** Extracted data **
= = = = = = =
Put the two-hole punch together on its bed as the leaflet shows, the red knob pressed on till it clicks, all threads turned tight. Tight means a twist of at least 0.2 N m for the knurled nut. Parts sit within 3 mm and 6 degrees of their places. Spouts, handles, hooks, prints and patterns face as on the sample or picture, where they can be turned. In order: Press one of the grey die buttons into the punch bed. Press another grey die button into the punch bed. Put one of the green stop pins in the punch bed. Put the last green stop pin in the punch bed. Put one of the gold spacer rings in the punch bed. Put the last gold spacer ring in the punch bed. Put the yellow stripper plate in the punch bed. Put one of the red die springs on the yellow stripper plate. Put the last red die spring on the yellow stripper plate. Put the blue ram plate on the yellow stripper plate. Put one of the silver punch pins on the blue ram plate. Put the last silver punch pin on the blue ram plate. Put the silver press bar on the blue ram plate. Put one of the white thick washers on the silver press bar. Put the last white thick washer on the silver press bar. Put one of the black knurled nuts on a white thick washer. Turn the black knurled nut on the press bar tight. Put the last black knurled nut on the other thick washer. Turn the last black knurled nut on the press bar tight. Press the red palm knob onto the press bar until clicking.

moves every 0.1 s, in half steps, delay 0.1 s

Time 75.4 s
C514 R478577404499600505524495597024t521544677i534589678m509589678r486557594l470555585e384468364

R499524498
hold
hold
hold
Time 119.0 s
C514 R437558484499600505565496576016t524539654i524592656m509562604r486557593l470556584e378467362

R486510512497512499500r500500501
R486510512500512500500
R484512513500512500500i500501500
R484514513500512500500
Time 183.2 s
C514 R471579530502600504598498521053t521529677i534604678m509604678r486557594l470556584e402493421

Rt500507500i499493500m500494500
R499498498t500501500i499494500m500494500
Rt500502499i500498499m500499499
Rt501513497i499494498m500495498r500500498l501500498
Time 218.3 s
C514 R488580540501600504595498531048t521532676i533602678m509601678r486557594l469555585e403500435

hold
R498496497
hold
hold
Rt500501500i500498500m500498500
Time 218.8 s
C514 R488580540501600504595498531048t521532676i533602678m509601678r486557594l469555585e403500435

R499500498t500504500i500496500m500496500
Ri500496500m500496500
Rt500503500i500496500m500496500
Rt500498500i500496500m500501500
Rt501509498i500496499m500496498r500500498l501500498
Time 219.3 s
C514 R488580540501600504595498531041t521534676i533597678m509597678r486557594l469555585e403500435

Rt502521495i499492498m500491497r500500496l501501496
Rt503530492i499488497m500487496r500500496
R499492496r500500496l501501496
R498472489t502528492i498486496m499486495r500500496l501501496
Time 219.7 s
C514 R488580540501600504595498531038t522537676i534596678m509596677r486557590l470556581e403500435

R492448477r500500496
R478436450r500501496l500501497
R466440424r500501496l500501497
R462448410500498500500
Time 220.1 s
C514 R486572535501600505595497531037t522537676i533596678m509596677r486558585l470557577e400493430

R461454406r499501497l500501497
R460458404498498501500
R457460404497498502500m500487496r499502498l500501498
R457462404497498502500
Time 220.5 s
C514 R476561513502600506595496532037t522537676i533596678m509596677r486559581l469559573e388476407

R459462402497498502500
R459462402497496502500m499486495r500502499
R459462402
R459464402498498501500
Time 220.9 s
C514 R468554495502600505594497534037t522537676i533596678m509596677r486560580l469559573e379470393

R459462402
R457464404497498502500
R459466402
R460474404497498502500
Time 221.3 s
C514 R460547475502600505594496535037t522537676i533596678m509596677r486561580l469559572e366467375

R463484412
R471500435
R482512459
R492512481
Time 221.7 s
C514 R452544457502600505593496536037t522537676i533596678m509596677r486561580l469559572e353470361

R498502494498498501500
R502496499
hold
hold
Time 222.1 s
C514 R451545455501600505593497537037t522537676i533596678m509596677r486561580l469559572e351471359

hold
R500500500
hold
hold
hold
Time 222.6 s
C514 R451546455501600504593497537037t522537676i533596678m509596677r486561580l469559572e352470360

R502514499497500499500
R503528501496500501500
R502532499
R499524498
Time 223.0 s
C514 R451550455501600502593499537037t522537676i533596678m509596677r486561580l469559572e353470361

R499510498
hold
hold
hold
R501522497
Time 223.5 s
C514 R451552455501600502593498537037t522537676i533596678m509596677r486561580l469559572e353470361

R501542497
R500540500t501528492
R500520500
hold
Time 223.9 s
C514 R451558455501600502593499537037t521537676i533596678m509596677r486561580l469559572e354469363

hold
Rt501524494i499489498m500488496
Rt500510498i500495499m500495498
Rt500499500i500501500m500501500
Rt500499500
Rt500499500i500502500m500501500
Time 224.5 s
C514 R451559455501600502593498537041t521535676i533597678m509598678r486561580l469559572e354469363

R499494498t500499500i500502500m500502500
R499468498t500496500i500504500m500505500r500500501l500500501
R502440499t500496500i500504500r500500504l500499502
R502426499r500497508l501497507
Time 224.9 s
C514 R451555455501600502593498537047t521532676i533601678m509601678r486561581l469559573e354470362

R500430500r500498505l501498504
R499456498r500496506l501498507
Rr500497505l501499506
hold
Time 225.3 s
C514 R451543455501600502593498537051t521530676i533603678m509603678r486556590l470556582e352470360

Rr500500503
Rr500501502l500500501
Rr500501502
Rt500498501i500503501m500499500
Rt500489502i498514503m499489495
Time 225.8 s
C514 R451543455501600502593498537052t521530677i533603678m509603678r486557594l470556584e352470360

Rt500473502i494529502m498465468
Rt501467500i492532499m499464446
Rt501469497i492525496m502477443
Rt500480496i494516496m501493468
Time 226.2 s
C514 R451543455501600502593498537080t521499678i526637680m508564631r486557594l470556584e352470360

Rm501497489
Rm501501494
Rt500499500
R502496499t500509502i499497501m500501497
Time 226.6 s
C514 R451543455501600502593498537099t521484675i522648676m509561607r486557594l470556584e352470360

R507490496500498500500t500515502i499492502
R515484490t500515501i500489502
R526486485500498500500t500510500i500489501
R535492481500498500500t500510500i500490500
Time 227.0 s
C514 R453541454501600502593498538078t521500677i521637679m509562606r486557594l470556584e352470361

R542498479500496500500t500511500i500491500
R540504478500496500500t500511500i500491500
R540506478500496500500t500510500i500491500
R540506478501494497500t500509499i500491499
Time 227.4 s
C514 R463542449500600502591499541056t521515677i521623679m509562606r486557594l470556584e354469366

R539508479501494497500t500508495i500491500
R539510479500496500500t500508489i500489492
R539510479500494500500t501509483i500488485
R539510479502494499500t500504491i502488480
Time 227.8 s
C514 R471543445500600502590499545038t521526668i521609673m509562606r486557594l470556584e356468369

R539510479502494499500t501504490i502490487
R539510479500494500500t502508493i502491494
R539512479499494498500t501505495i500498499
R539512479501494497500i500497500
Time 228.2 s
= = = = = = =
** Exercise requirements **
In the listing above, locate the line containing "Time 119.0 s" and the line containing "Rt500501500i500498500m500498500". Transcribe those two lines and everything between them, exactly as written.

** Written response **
Time 119.0 s
C514 R437558484499600505565496576016t524539654i524592656m509562604r486557593l470556584e378467362

R486510512497512499500r500500501
R486510512500512500500
R484512513500512500500i500501500
R484514513500512500500
Time 183.2 s
C514 R471579530502600504598498521053t521529677i534604678m509604678r486557594l470556584e402493421

Rt500507500i499493500m500494500
R499498498t500501500i499494500m500494500
Rt500502499i500498499m500499499
Rt501513497i499494498m500495498r500500498l501500498
Time 218.3 s
C514 R488580540501600504595498531048t521532676i533602678m509601678r486557594l469555585e403500435

hold
R498496497
hold
hold
Rt500501500i500498500m500498500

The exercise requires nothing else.